Ok, maybe I'm not being honest with myself. Maybe another reason why I haven't done it yet is because I think somewhere deep inside me, there's still this small, very small, glimmer of hope that my life will get better. But it's so small I don't really know if it truly exists.
 
"It is not worth the bother of killing yourself, since you always kill yourself too late." -Emil Cioran.

^^^That is the reason I continue to trudge on through this pathetic existence.
 
I've never attempted suicide, but have before thought about it years ago when I was at my saddest. There was a line in a 2pac song that explains why it stayed as thoughts only, and never action perfectly, "all I could see was my mother's eyes". I couldnt do it to her, I love her too much.
 
Video games, movies, anime, books all of life's little escapes that make you forget you're alive just long enough for you to enjoy them.
 
Anime and the fact I shall one day spark a revolution and get to watch the elitists being blundered to death by the angry mobs of the working class.
 
NeverMore said:
Video games, movies, anime, books all of life's little escapes that make you forget you're alive just long enough for you to enjoy them.
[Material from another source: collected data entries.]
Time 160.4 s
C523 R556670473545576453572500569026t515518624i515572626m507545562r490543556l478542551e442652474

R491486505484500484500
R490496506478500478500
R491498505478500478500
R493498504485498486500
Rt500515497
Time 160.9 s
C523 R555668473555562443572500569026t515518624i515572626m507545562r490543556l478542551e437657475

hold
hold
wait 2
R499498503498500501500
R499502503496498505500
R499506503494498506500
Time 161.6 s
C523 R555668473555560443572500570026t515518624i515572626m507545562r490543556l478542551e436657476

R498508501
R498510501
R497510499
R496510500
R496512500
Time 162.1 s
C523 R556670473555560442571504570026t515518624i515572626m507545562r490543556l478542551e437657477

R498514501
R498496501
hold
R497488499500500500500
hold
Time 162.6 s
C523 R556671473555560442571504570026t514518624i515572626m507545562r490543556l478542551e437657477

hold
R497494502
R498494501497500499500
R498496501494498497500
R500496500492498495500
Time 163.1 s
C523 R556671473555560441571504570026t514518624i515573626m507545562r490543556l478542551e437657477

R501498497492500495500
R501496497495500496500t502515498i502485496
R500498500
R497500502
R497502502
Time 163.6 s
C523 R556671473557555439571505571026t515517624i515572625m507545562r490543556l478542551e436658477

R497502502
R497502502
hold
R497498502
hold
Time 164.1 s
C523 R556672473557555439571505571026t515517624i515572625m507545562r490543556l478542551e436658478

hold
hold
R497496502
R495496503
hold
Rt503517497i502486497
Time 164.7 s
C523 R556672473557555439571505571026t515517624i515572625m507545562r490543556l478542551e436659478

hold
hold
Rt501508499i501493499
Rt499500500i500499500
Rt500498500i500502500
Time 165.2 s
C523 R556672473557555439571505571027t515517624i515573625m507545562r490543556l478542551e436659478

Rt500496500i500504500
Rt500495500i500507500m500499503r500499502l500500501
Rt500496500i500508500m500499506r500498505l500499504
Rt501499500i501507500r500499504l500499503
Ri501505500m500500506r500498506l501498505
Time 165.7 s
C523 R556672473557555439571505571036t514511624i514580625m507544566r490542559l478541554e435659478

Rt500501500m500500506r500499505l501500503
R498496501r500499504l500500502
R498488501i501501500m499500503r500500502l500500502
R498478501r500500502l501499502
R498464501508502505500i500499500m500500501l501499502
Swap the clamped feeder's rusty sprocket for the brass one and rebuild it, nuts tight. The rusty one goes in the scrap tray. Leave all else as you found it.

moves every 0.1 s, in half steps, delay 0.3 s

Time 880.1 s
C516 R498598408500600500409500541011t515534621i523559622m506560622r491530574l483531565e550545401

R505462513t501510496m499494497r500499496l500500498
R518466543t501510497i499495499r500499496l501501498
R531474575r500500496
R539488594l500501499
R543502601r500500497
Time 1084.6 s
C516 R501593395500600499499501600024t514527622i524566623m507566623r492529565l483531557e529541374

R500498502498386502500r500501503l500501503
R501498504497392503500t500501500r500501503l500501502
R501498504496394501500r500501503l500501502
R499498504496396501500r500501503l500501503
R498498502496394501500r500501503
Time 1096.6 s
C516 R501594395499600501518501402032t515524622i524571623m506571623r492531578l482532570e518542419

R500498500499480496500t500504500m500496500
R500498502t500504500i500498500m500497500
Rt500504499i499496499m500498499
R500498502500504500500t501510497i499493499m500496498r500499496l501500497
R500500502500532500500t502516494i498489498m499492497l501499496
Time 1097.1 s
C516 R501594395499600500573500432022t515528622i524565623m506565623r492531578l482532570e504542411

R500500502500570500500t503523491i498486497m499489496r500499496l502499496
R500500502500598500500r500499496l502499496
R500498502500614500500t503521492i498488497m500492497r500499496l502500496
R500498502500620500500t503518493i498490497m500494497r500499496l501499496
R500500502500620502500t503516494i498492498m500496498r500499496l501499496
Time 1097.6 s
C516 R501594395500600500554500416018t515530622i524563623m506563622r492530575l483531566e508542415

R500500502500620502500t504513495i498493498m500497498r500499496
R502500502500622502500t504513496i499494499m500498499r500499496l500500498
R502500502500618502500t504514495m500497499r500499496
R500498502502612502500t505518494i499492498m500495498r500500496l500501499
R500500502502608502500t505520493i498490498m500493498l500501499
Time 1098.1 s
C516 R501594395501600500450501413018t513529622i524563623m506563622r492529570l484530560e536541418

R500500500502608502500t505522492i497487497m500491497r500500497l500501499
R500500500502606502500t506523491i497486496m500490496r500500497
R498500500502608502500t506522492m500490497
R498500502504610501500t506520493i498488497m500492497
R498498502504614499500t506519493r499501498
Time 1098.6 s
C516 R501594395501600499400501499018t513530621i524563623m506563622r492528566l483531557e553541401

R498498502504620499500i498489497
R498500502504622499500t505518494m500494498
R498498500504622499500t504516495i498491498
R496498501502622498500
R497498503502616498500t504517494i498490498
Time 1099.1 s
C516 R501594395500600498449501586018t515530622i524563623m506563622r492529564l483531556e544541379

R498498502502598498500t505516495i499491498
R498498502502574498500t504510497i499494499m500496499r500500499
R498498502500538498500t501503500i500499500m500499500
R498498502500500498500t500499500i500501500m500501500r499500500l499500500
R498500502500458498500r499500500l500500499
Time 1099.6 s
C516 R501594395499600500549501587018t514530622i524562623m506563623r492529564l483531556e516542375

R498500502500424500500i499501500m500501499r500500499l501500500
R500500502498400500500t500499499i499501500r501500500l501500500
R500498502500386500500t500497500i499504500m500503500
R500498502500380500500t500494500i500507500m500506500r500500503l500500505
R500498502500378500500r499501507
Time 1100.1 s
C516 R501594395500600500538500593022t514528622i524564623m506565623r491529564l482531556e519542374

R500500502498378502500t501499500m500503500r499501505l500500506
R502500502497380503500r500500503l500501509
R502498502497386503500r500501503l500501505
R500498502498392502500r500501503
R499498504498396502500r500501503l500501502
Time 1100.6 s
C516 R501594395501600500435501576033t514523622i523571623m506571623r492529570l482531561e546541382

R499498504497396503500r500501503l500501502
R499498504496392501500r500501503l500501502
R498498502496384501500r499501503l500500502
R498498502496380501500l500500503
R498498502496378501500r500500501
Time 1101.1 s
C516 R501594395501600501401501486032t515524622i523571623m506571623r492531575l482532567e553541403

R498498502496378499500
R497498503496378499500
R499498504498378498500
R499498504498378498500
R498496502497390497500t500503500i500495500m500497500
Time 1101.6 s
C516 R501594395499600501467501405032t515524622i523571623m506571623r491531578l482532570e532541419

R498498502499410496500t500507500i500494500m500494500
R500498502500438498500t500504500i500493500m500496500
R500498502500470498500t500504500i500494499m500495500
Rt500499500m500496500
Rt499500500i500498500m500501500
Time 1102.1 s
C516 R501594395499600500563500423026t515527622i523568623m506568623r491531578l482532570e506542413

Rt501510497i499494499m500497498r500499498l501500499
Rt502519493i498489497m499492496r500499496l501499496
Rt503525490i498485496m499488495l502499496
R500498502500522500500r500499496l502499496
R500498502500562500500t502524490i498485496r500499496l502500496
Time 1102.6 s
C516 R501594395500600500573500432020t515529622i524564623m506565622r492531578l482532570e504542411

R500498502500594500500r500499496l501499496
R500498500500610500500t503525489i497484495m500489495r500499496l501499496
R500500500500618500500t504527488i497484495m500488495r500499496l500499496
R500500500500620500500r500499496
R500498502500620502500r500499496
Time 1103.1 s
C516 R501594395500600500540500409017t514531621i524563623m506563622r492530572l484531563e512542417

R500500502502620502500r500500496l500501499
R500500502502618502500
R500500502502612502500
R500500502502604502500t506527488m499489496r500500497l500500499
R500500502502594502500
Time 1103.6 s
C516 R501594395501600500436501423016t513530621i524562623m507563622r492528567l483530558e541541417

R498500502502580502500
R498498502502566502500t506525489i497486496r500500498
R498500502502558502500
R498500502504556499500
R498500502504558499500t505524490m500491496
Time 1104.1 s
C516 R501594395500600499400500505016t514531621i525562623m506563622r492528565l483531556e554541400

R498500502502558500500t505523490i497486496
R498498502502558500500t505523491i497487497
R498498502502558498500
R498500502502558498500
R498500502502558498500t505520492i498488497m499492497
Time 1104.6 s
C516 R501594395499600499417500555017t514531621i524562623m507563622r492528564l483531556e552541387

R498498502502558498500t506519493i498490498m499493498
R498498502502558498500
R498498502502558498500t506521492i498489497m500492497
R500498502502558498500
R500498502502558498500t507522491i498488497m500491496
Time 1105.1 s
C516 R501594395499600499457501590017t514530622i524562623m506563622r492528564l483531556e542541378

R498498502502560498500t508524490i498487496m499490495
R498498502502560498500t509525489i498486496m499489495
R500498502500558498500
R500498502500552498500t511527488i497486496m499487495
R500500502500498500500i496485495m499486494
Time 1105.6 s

Video games have been like talismans in my life. I'll be 30 soon and it has been something like my last 27 years of living that I've been a gamer. Today I was playing Bit.Trip Runner - an oldie, but a game of my favorite WiiWare series. It feels so good to have retired from Super Street Fighter IV AE (even though I'll be glued to the monitor tomorrow while the stream of the Evo finals happen). I was addicted to SFIV, then SSFIV, and then SSFIVAE, but I've managed to pull myself away and it feels so good. I'm back to where I've always belonged as a gamer - playing a wide variety of games as opposed to being a "game specialist".

 
The closest I ever came to considering it was when I was 24 and living in a bad situation that constantly had me angry, sad and stressed out. Since then, I have a "fantasy" every now and then of if I did something, but it's only because something upset me and I'm thinking how peaceful it would be to never deal with it again, as well as imagining how I could slip away, change my name, skip to another country and disappear from my family forever; but that's all these are for me, just fantasies and sometimes, I think of goofy situations that make me laugh.

At this point now, I know I'll never pursue that kind of thing, because what I really want to do is take steps to have more control over my destiny and not let temporary things overwhelm me. I want to deal with people and situations in a way which benefits me positively. For this reason, I like reading biographies of people who have made successes in spite of dubious circumstances, because often times, it helps give me a more realistic perspective of my own situation and how it's not the worst one that anyone ever had to live through.

The most driving aspect about it for me I suppose is that if I were to go through with such a thing, I'd feel like everything I fought through until now would have been for nothing and I think of how people I've known would feel. Also, in some weird way, I also think about how in the future I might have had the chance to help someone else if only I stuck with it, even if indirectly, like them reading my autobiography. ;)
 
allanh said:
I might be lonely and sad, but I am not a coward.

Hmm I think it takes courage to commit suicide. If you fail at it, there are very serious consequences. The thought of the unknown, etc. I admire people who manage to do it.